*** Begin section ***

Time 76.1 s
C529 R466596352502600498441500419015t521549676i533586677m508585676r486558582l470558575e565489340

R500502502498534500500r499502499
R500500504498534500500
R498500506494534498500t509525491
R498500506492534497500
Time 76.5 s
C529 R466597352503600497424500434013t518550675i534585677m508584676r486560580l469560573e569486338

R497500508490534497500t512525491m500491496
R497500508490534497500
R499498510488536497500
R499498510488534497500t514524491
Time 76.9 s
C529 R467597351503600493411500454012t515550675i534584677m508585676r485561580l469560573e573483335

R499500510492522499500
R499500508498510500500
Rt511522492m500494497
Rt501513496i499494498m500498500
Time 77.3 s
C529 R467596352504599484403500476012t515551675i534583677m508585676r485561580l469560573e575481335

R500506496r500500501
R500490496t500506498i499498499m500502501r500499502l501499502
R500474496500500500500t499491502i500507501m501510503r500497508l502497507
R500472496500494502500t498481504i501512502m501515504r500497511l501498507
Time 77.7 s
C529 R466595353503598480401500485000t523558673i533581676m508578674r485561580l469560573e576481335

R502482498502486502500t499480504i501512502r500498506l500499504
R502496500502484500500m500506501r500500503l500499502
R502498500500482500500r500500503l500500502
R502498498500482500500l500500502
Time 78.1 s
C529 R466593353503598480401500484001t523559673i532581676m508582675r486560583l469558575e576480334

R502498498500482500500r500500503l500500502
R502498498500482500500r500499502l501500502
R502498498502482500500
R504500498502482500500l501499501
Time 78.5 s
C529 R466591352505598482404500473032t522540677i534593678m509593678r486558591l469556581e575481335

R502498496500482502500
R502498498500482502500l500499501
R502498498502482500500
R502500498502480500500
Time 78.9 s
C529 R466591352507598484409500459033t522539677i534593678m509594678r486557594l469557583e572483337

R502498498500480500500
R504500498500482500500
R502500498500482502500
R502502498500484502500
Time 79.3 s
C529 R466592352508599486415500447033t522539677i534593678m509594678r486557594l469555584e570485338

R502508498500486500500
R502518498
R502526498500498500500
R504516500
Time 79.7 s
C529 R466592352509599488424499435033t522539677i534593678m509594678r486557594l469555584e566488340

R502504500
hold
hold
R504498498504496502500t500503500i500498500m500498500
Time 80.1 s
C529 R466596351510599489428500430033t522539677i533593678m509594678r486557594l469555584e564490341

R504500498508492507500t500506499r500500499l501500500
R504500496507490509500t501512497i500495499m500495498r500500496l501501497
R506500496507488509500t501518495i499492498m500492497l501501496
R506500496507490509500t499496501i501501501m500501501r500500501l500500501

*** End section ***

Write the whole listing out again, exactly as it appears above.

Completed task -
Time 76.1 s
C529 R466596352502600498441500419015t521549676i533586677m508585676r486558582l470558575e565489340

R500502502498534500500r499502499
R500500504498534500500
R498500506494534498500t509525491
R498500506492534497500
Time 76.5 s
C529 R466597352503600497424500434013t518550675i534585677m508584676r486560580l469560573e569486338

R497500508490534497500t512525491m500491496
R497500508490534497500
R499498510488536497500
R499498510488534497500t514524491
Time 76.9 s
C529 R467597351503600493411500454012t515550675i534584677m508585676r485561580l469560573e573483335

R499500510492522499500
R499500508498510500500
Rt511522492m500494497
Rt501513496i499494498m500498500
Time 77.3 s
C529 R467596352504599484403500476012t515551675i534583677m508585676r485561580l469560573e575481335

R500506496r500500501
R500490496t500506498i499498499m500502501r500499502l501499502
R500474496500500500500t499491502i500507501m501510503r500497508l502497507
R500472496500494502500t498481504i501512502m501515504r500497511l501498507
Time 77.7 s
C529 R466595353503598480401500485000t523558673i533581676m508578674r485561580l469560573e576481335

R502482498502486502500t499480504i501512502r500498506l500499504
R502496500502484500500m500506501r500500503l500499502
R502498500500482500500r500500503l500500502
R502498498500482500500l500500502
Time 78.1 s
C529 R466593353503598480401500484001t523559673i532581676m508582675r486560583l469558575e576480334

R502498498500482500500r500500503l500500502
R502498498500482500500r500499502l501500502
R502498498502482500500
R504500498502482500500l501499501
Time 78.5 s
C529 R466591352505598482404500473032t522540677i534593678m509593678r486558591l469556581e575481335

R502498496500482502500
R502498498500482502500l500499501
R502498498502482500500
R502500498502480500500
Time 78.9 s
C529 R466591352507598484409500459033t522539677i534593678m509594678r486557594l469557583e572483337

R502498498500480500500
R504500498500482500500
R502500498500482502500
R502502498500484502500
Time 79.3 s
C529 R466592352508599486415500447033t522539677i534593678m509594678r486557594l469555584e570485338

R502508498500486500500
R502518498
R502526498500498500500
R504516500
Time 79.7 s
C529 R466592352509599488424499435033t522539677i534593678m509594678r486557594l469555584e566488340

R502504500
hold
hold
R504498498504496502500t500503500i500498500m500498500
Time 80.1 s
C529 R466596351510599489428500430033t522539677i533593678m509594678r486557594l469555584e564490341

R504500498508492507500t500506499r500500499l501500500
R504500496507490509500t501512497i500495499m500495498r500500496l501501497
R506500496507488509500t501518495i499492498m500492497l501501496
R506500496507490509500t499496501i501501501m500501501r500500501l500500501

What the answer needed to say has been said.